Recordlinkage Versions Save

A powerful and modular toolkit for record linkage and duplicate detection in Python

v0.9.0

6 years ago
  • A new index API. The new index API is no longer a single class (recordlinkage.Pairs(...)) with all the functionality in it. The new API is based on Tensorflow and FEBRL. With the new structure, it easier to parallise the record linkage process. In future releases, this will be implemented natively. See the reference page for more information and migrating. <http://recordlinkage.readthedocs.io/en/latest/ref-index.html>_
  • Significant speed improvement of the Sorted Neighbourhood Indexing algorithm. Thanks to @perryvais (PR #32).
  • The function binary_comparisons is renamed. The new name of the function is binary_vectors. Documentation added to RTD.
  • Added unit tests to test the generation of random comparison vectors.
  • Logging module added to separate module logs from user logs. The implementation is based on Tensorflow.

v0.8.1

7 years ago
  • Issues solved with rendering docs on ReadTheDocs. Still not clear what is going on with the autodoc_mock_imports in the sphinx conf.py file. Maybe a bug in sphinx.
  • Move six to dependencies.
  • The reference part of the docs is split into separate subsections.
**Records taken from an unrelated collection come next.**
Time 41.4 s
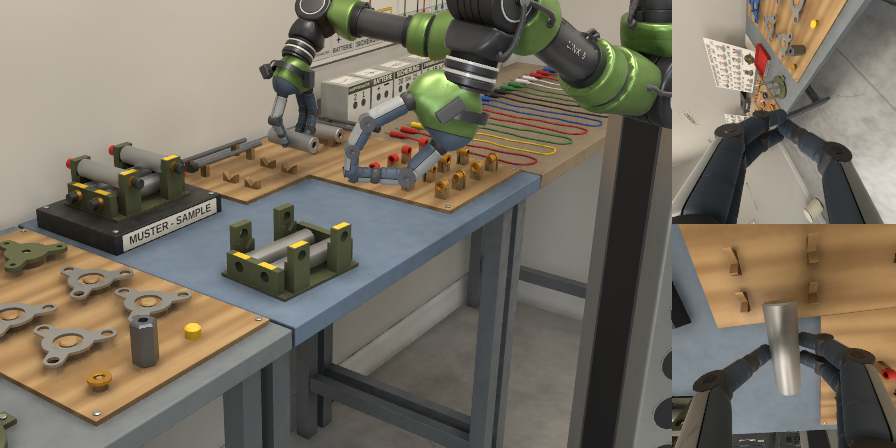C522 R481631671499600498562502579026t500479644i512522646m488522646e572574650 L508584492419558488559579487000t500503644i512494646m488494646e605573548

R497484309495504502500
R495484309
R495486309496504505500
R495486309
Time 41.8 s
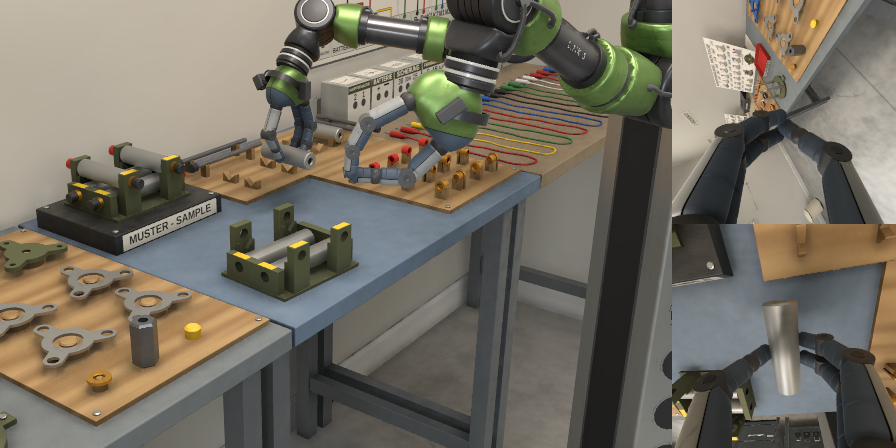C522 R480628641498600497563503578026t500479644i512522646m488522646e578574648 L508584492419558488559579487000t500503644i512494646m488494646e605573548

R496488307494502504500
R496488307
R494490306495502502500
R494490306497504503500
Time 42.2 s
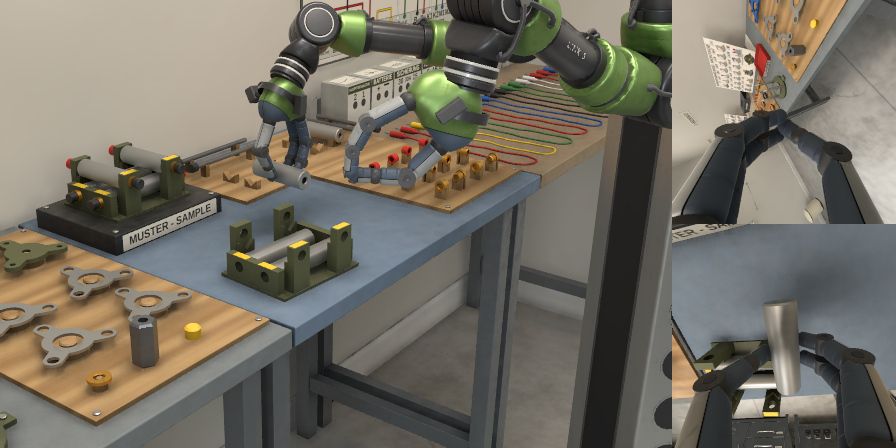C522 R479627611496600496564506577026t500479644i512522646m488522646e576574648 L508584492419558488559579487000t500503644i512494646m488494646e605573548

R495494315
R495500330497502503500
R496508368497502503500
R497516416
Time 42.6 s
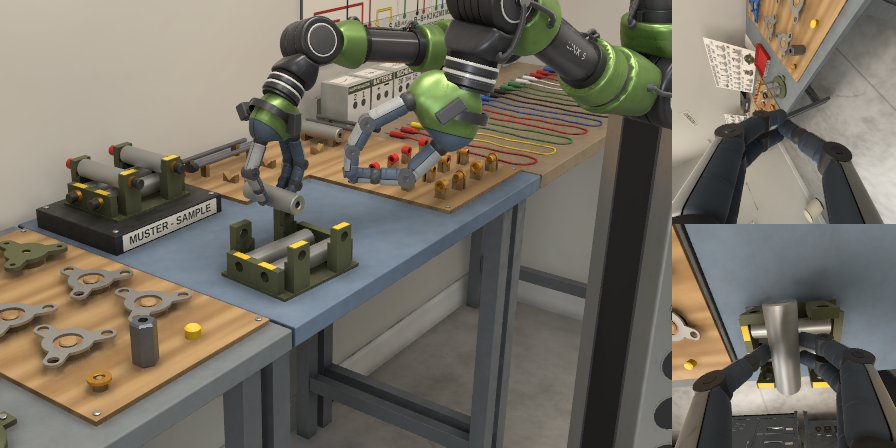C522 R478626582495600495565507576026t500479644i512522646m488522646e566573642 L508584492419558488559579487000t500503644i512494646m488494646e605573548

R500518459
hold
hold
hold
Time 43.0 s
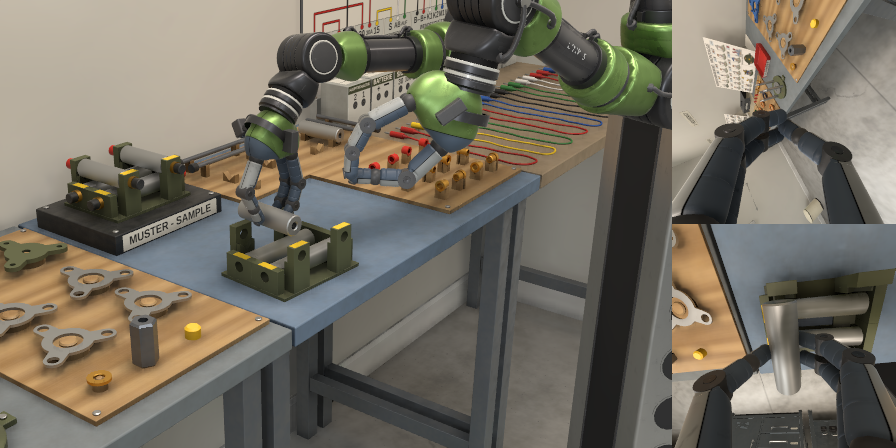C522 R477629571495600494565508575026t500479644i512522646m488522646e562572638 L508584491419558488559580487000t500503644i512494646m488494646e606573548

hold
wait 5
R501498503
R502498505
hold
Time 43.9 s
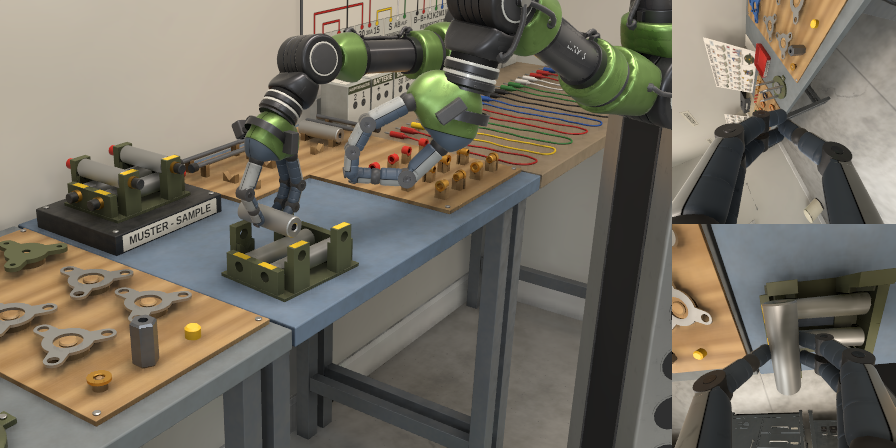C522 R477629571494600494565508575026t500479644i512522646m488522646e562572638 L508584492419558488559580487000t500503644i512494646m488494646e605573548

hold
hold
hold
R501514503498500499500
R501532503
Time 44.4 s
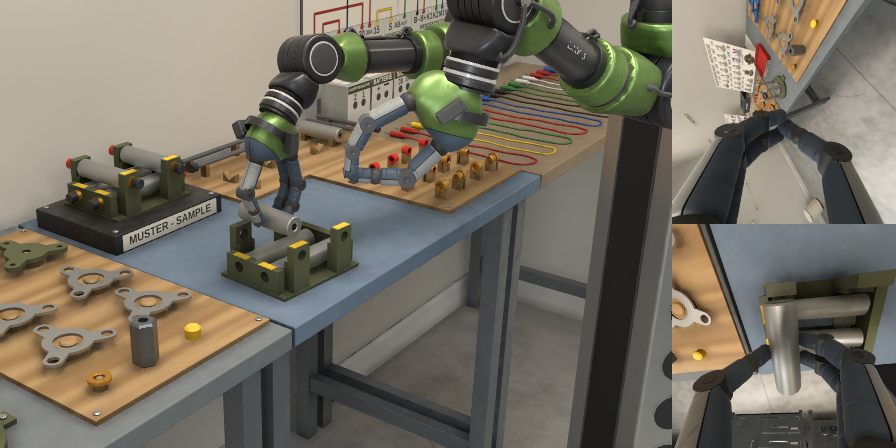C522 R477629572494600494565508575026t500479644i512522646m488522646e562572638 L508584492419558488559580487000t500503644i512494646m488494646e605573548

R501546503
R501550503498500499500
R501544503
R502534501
This makes the reference better readable.
  • The landing page of the docs is slightly changed.

v0.8.0

7 years ago
  • Add additional arguments to the function that downloads and loads the krebsregister data. The argument missing_values is used to fill missing values. Default: nothing is done. The argument shuffle is used to shuffle the records. Default is True.
  • Remove the lastest traces of the old package name. The new package name is 'Python Record Linkage Toolkit'
  • Better error messages when there are only matches or non-matches are passed to train the classifier.
  • Add AirSpeedVelocity tests to test the performance.
  • Compare for deduplication fixed. It was broken.
  • Parameterized tests for the Compare class and its algorithms. Making use of nose-parameterized module.
  • Update documentation about contributing.
  • Bugfix/improvement when blocking on multiple columns with missing values.
  • Fix bug #29. Package not working with pandas 0.18 and 0.17. Dropped support pandas 0.17 and fixed support for 0.18. Also added multi-dendency tests for TravisCI.
  • Support for dedicated deduplication algorithms
  • Special algorithm for full index in case of finding duplicates. Performce is 100x better.
  • Function max_number_of_pairs to get the maximum number of pairs.
  • low_memory for compare class.
  • Improved performance in case of comparing a large number of record pairs.
  • New documentation about custom algorithms
  • New documentation about the use of classifiers.
  • Possible to compare arrays and series directly without using labels.
  • Make a dataframe with random comparison vectors with the binary_comparisons in the recordlinkage.datasets.random module.
  • Set KMeans cluster centers by hand.
  • Various documentation updates and improvements.
  • Jellyfish is now a required dependency. Fixes bug #30.
  • Added tox.ini to test packaging and installation of package.
  • Drop requirements.txt file.
  • Many small fixes and changes. Most of the changes cover the Compare module. Especially label handling is improved.

v0.7.2

7 years ago

v0.7.1

7 years ago

v0.6.0

7 years ago

This version includes the following updates:

  • Reformatting the code such that it follows PEP8.
  • Add Travis-CI and codecov support.
  • Switch to distributing wheels.
  • Fix bugs with depreciated pandas functions. __sub__ is no longer used for computing the difference of Index objects. It is now replaced by ``INDEX.difference(OTHER_INDEX).
  • Exclude pairs with NaN's on the index-key in Q-gram indexing.
  • Add tests for krebsregister dataset.
  • Fix Python3 bug on krebsregister dataset.
  • Improve unicode handling in phonetic encoding functions.
  • Strip accents with the clean function.
  • Add documentation
  • Bug for random indexing with incorrect arguments fixed and tests added.
  • Improved deployment workflow
  • And much more

v0.5.0

7 years ago
  • Batch comparing added. Signifant speed improvement.
  • rldatasets are now included in the package itself.
  • Added an experimental gender imputation tool.
  • Blocking and SNI skip missing values
  • No longer need for different index names
  • FEBRL datasets included
  • Unit tests for indexing and comparing improved
  • Documentation updated

v0.4.0

7 years ago
  • Fixes a serious bug with deduplication (thanks to https://github.com/dserban).
  • Fixes undesired behaviour for sorted neighbourhood indexing with missing values.
  • Add new datasets to the package like Febrl datasets
  • Move Krebsregister dataset to this package.
  • Improve and add some tests
  • Various documentation updates

v0.3.1

7 years ago

v0.3

7 years ago

This version contains a lot of changes to the API. Hopefully, there are no large API changes needed for now.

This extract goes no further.